- Leila Aboulela (1964-, Sudan) – Lyrics Alley (2010). This novel is inspired by the life of Sudanese poet Hassan Awad Aboulela and tells the story of a promising student named Nur Abuzeid. The novel is set from the 1950s onwards, after Sudan gained its independence but faced socio-economic and political challenges. The developments and identity of Sudan, including vis-a-vis neighbouring Egypt, are reflected in Nur’s life story: a talented young man who becomes paralyzed after an accident (reference). After his accident he rediscovers reading and starts to write poems again using a mix of the Sudanese dialect and classical Arabic and thereby developing his own identity (also in 1956 Independence Sudan).

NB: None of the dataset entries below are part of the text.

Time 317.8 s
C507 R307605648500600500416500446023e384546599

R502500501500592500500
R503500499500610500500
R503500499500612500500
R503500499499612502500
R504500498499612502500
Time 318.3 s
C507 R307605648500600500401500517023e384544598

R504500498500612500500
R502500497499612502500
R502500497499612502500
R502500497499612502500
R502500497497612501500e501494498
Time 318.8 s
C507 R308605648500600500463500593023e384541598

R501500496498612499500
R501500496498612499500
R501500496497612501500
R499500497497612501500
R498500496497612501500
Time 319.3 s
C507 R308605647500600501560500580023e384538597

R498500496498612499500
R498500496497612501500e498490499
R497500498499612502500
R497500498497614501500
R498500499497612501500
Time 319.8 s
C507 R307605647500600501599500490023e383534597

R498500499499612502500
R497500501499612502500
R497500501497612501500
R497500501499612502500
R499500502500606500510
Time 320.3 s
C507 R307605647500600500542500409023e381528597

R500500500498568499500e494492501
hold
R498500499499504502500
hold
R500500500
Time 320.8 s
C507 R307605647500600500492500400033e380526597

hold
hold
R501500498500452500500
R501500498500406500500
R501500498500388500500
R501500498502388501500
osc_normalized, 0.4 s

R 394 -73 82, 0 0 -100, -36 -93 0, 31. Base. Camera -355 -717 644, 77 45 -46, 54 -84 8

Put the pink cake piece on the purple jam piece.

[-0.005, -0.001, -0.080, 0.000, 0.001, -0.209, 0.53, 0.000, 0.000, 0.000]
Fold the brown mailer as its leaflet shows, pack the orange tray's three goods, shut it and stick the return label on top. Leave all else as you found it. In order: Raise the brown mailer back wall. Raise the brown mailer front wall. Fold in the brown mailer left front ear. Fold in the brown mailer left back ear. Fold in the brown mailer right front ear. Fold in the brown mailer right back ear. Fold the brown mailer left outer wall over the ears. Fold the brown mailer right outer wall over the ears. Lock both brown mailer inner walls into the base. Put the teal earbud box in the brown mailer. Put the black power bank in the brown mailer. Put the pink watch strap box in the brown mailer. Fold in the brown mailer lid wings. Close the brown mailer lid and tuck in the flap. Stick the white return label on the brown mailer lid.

- ʿAbd al-Raḥīm Bahīr (1953-, Morocco) – Jabal Mūsa (‘Moses’ Mountain’, 2016). The young teacher Marwān moves to a small village where he meets and befriends the mute and paralysed son of his elderly widow tenant, a man named Muḥammad. When the mother dies, Muḥammad requests Marwān to carry him up the mountain Musa. When they arrive after an extremely trying journey for Marwān, Muḥammad reveals that he is not at all mute or paralyzed but acted that way because he was afraid to reveal to his mother that his father/ her husband had secretly married a younger woman who had been his girlfriend and was pregnant with his child (reference).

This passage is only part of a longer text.